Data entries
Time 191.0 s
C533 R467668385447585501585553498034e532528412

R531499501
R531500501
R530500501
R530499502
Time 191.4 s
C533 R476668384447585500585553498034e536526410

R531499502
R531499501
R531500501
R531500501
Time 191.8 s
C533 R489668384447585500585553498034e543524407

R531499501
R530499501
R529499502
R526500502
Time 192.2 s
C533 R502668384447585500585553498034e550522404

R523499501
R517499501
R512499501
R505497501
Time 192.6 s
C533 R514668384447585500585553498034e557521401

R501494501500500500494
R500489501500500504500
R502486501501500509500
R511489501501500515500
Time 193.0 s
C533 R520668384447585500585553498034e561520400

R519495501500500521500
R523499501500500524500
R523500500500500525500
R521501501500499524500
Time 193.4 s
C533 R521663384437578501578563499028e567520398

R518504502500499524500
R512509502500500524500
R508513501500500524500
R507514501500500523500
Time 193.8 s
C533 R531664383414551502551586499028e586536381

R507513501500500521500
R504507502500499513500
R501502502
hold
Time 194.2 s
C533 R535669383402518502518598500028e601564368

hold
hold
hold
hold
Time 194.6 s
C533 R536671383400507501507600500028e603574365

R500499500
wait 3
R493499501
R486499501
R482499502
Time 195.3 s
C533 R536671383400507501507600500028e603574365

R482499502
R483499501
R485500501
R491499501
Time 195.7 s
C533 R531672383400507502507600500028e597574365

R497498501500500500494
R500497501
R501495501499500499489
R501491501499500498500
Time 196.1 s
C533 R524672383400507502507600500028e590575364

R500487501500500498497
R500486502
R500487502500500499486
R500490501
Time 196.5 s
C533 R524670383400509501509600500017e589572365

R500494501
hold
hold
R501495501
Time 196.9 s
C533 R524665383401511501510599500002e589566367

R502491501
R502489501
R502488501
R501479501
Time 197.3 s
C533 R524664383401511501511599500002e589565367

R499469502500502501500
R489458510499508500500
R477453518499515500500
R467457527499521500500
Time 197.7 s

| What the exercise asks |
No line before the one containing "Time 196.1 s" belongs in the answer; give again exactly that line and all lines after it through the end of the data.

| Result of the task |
Time 196.1 s
C533 R524672383400507502507600500028e590575364

R500487501500500498497
R500486502
R500487502500500499486
R500490501
Time 196.5 s
C533 R524670383400509501509600500017e589572365

R500494501
hold
hold
R501495501
Time 196.9 s
C533 R524665383401511501510599500002e589566367

R502491501
R502489501
R502488501
R501479501
Time 197.3 s
C533 R524664383401511501511599500002e589565367

R499469502500502501500
R489458510499508500500
R477453518499515500500
R467457527499521500500
Time 197.7 s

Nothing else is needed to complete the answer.